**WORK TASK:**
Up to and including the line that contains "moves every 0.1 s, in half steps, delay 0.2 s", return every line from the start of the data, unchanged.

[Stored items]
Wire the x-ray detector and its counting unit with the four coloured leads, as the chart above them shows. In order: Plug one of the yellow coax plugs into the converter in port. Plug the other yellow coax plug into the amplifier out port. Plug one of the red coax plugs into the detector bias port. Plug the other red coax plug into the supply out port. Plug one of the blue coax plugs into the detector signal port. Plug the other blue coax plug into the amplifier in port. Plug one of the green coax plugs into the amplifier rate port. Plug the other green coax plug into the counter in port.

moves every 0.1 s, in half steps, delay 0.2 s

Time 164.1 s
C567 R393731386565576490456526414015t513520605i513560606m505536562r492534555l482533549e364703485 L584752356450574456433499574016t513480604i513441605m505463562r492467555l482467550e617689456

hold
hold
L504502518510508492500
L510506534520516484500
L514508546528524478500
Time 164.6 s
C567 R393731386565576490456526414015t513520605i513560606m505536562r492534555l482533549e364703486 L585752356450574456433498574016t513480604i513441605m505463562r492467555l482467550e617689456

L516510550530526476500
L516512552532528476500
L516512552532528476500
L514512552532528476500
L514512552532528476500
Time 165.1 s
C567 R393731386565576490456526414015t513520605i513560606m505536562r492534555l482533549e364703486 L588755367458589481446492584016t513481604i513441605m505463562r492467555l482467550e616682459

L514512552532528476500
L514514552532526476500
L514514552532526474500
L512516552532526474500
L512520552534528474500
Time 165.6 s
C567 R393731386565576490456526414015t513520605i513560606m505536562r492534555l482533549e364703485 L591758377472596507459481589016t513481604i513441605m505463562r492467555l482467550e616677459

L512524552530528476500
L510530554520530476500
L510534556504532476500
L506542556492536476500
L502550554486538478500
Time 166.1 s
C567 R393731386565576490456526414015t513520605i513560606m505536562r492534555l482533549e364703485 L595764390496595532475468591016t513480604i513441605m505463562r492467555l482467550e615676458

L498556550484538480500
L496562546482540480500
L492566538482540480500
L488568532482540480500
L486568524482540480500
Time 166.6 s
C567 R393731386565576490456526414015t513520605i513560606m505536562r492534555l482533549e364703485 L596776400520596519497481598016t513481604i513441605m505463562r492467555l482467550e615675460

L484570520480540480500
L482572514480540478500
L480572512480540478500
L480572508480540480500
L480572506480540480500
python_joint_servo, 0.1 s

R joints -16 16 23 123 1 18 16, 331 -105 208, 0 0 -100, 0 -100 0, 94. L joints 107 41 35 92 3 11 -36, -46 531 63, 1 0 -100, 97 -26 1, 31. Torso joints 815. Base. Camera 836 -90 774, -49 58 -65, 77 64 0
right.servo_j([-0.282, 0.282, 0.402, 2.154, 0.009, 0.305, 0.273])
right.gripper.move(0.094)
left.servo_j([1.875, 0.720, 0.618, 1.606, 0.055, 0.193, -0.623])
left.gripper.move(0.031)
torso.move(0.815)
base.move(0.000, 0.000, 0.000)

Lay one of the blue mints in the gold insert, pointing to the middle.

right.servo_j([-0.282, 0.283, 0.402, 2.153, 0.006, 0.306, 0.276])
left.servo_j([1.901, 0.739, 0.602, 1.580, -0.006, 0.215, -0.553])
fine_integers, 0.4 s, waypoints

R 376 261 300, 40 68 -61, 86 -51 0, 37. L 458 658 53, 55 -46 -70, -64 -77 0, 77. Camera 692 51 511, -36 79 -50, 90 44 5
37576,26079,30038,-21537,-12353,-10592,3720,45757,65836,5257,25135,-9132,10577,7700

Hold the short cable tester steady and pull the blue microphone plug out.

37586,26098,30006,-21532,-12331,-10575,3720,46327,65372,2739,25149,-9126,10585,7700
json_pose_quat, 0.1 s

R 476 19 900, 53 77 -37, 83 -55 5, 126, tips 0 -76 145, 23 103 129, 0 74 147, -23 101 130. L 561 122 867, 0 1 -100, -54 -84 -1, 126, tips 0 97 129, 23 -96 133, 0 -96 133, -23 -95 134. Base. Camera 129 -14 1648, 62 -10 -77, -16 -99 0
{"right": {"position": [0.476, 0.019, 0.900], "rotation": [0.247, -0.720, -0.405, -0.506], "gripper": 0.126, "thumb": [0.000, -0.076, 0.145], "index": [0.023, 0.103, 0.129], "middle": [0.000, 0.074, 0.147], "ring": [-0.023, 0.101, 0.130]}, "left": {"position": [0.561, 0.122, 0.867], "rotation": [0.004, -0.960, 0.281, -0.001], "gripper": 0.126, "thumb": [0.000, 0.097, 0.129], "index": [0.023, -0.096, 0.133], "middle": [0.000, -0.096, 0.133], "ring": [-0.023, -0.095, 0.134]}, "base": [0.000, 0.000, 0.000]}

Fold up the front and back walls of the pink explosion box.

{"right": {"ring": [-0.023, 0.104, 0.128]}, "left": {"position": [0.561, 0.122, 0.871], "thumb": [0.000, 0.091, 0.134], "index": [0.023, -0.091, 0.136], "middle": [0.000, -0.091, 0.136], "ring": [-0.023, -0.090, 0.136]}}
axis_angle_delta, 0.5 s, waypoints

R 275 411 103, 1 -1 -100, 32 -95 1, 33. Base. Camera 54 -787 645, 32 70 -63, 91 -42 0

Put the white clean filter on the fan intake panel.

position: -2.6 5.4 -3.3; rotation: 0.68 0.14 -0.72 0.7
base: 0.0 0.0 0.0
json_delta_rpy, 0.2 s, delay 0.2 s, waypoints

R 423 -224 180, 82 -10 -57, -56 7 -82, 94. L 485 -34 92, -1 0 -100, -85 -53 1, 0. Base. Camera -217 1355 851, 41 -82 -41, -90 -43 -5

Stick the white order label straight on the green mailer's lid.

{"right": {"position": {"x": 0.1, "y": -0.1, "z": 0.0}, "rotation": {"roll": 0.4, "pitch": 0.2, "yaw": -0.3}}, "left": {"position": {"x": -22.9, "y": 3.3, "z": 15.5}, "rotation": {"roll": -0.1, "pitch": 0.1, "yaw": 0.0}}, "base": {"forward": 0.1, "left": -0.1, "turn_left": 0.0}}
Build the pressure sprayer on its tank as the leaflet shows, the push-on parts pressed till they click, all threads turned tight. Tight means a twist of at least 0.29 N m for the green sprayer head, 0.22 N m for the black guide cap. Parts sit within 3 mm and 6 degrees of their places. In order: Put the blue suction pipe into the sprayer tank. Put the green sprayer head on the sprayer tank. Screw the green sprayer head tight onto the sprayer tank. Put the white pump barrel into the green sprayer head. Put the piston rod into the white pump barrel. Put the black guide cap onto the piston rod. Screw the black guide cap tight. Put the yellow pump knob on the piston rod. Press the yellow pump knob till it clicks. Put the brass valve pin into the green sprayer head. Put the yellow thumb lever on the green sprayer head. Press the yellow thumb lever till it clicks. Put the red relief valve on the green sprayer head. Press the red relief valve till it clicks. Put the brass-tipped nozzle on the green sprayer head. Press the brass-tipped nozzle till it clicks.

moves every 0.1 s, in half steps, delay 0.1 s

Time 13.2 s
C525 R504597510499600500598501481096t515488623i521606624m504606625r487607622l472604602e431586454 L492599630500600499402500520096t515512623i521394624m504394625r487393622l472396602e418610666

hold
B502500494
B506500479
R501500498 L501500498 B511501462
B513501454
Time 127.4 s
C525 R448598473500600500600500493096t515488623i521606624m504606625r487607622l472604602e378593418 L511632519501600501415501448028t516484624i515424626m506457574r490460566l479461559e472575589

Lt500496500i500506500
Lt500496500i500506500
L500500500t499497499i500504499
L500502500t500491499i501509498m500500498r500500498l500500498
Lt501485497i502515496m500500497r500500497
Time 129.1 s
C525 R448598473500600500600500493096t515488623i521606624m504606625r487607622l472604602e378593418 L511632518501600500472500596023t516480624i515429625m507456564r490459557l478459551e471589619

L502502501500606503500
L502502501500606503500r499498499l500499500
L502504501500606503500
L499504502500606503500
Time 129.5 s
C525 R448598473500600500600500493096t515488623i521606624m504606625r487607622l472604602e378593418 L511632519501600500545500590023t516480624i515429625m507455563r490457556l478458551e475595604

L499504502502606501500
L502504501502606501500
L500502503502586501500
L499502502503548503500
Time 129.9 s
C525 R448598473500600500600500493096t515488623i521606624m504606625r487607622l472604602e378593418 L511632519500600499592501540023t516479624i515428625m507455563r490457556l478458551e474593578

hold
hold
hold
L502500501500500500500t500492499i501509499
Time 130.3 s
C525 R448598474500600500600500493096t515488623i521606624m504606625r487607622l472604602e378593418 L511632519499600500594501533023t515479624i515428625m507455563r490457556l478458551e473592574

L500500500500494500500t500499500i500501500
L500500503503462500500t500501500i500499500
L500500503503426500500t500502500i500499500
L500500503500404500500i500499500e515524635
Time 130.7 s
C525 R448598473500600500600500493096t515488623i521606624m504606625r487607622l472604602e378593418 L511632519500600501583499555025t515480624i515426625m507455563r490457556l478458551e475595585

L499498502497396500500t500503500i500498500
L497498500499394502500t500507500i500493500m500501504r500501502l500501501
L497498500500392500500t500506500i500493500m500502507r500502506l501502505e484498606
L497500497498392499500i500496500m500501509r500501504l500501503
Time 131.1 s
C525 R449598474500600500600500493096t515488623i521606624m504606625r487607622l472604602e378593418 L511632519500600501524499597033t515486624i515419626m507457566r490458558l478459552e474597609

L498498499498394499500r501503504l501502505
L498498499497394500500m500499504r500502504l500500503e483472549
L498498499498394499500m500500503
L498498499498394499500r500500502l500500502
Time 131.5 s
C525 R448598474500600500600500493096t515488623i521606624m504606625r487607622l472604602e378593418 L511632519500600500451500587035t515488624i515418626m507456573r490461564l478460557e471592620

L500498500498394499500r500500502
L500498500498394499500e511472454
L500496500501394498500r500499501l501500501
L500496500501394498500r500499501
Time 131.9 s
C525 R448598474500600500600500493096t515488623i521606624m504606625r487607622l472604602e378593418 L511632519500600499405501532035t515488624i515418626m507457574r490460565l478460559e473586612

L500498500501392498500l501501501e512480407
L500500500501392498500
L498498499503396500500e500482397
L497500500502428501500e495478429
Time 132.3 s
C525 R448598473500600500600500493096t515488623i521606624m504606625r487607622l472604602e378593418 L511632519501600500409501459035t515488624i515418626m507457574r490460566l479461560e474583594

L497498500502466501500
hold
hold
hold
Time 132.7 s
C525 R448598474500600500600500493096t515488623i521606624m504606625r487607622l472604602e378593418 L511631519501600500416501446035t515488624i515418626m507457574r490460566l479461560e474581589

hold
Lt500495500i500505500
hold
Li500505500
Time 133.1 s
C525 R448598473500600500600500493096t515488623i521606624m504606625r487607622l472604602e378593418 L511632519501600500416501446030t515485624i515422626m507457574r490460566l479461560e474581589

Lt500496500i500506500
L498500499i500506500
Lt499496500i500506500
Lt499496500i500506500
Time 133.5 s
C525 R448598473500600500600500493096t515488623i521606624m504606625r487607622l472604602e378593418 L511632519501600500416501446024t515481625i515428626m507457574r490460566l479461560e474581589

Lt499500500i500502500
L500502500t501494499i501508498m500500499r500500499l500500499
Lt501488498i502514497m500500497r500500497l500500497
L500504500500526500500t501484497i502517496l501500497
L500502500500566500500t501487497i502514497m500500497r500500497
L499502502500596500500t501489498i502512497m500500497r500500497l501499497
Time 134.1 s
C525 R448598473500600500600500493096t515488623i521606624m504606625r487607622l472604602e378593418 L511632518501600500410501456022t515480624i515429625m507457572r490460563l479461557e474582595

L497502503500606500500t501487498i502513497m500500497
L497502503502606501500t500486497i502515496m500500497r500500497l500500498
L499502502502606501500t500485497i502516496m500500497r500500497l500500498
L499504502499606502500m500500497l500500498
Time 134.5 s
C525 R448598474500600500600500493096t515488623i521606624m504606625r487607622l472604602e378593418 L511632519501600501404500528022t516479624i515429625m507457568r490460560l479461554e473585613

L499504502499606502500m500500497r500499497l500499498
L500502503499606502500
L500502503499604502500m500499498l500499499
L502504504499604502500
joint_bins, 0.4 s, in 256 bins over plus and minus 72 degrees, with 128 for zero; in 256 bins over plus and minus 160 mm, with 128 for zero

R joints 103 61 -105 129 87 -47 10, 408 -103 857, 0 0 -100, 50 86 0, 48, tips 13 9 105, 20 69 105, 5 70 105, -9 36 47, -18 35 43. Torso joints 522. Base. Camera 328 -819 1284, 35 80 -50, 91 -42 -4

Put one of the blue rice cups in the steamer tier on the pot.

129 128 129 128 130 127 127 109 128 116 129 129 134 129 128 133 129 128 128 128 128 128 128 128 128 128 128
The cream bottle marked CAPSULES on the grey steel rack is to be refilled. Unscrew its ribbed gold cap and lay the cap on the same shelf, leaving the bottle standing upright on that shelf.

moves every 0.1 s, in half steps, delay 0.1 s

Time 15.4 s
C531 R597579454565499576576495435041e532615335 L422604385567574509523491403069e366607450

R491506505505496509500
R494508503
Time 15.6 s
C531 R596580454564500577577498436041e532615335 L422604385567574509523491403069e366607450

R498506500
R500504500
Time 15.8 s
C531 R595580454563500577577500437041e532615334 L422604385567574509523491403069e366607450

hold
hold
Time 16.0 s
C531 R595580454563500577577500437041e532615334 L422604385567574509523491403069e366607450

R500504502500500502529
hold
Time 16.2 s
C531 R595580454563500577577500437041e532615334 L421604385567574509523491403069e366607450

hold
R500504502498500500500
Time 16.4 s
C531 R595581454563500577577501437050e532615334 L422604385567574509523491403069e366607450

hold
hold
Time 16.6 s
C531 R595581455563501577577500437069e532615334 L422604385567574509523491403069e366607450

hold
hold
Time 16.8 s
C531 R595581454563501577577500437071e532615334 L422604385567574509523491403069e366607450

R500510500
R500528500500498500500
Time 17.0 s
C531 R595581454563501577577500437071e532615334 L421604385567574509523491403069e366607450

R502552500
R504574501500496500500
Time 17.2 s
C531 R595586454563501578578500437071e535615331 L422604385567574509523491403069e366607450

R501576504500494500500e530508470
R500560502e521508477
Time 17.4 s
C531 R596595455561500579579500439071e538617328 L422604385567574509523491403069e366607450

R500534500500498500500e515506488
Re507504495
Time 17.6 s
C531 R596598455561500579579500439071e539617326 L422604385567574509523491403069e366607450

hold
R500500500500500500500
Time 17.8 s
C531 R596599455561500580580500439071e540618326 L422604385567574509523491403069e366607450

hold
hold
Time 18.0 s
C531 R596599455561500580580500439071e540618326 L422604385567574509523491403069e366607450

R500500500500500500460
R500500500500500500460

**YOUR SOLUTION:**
Wire the x-ray detector and its counting unit with the four coloured leads, as the chart above them shows. In order: Plug one of the yellow coax plugs into the converter in port. Plug the other yellow coax plug into the amplifier out port. Plug one of the red coax plugs into the detector bias port. Plug the other red coax plug into the supply out port. Plug one of the blue coax plugs into the detector signal port. Plug the other blue coax plug into the amplifier in port. Plug one of the green coax plugs into the amplifier rate port. Plug the other green coax plug into the counter in port.

moves every 0.1 s, in half steps, delay 0.2 s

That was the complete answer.